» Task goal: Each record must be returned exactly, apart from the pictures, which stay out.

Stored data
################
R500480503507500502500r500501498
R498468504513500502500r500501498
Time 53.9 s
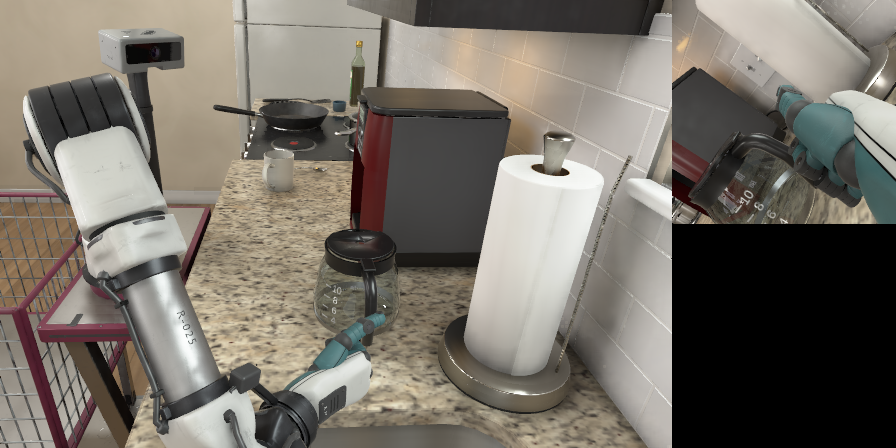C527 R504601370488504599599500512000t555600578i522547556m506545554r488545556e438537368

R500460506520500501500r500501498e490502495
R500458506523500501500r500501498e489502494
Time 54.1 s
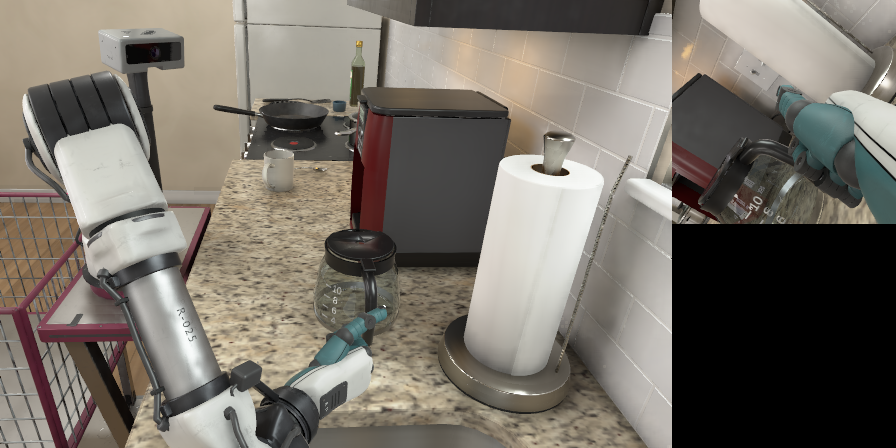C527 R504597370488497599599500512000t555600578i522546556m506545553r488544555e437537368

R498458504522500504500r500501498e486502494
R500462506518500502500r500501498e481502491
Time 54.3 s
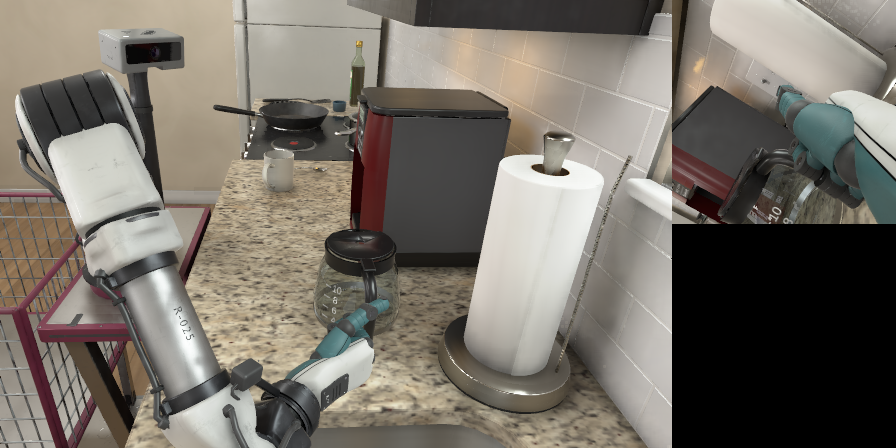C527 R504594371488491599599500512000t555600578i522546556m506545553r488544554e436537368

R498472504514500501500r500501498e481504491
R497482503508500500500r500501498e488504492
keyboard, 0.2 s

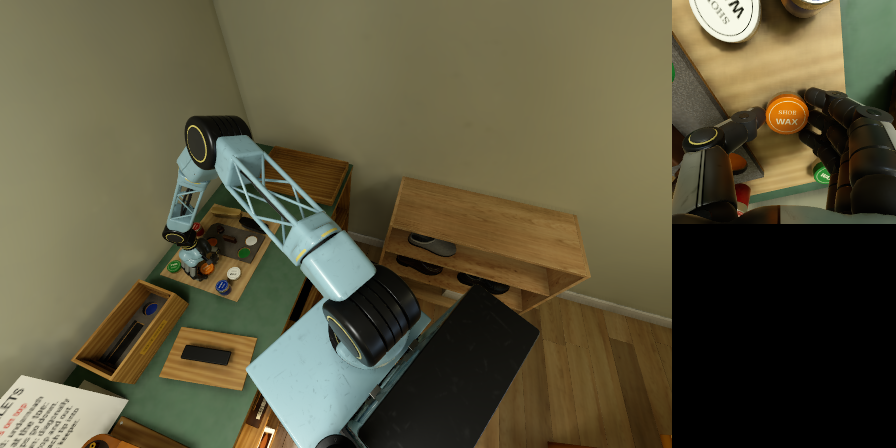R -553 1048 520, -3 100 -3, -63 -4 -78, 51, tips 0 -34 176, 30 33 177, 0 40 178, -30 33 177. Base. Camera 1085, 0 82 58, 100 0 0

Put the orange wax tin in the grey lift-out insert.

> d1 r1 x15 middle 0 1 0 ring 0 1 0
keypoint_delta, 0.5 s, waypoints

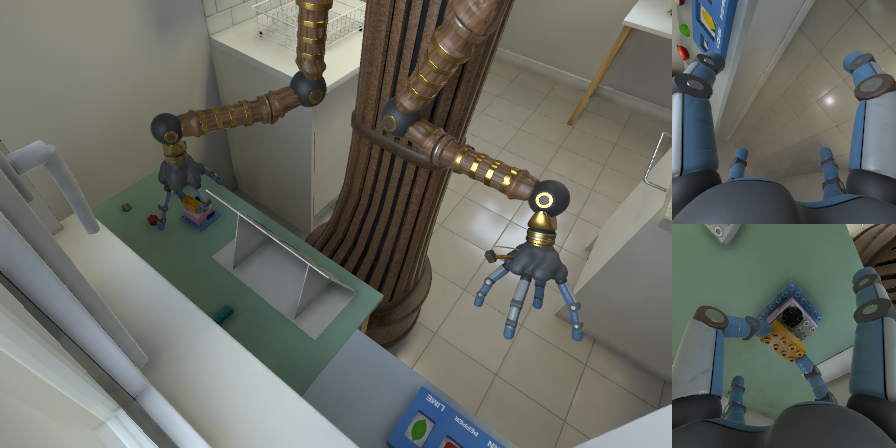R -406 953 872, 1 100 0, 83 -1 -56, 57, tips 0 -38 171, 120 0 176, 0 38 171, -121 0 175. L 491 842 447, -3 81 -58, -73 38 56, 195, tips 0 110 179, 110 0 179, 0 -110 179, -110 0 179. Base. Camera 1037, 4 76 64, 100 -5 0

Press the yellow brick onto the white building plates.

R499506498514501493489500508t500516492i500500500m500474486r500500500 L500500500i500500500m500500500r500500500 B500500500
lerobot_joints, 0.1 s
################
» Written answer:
R500480503507500502500r500501498
R498468504513500502500r500501498
Time 53.9 s
C527 R504601370488504599599500512000t555600578i522547556m506545554r488545556e438537368

R500460506520500501500r500501498e490502495
R500458506523500501500r500501498e489502494
Time 54.1 s
C527 R504597370488497599599500512000t555600578i522546556m506545553r488544555e437537368

R498458504522500504500r500501498e486502494
R500462506518500502500r500501498e481502491
Time 54.3 s
C527 R504594371488491599599500512000t555600578i522546556m506545553r488544554e436537368

R498472504514500501500r500501498e481504491
R497482503508500500500r500501498e488504492
keyboard, 0.2 s

R -553 1048 520, -3 100 -3, -63 -4 -78, 51, tips 0 -34 176, 30 33 177, 0 40 178, -30 33 177. Base. Camera 1085, 0 82 58, 100 0 0

Put the orange wax tin in the grey lift-out insert.

> d1 r1 x15 middle 0 1 0 ring 0 1 0
keypoint_delta, 0.5 s, waypoints

R -406 953 872, 1 100 0, 83 -1 -56, 57, tips 0 -38 171, 120 0 176, 0 38 171, -121 0 175. L 491 842 447, -3 81 -58, -73 38 56, 195, tips 0 110 179, 110 0 179, 0 -110 179, -110 0 179. Base. Camera 1037, 4 76 64, 100 -5 0

Press the yellow brick onto the white building plates.

R499506498514501493489500508t500516492i500500500m500474486r500500500 L500500500i500500500m500500500r500500500 B500500500
lerobot_joints, 0.1 s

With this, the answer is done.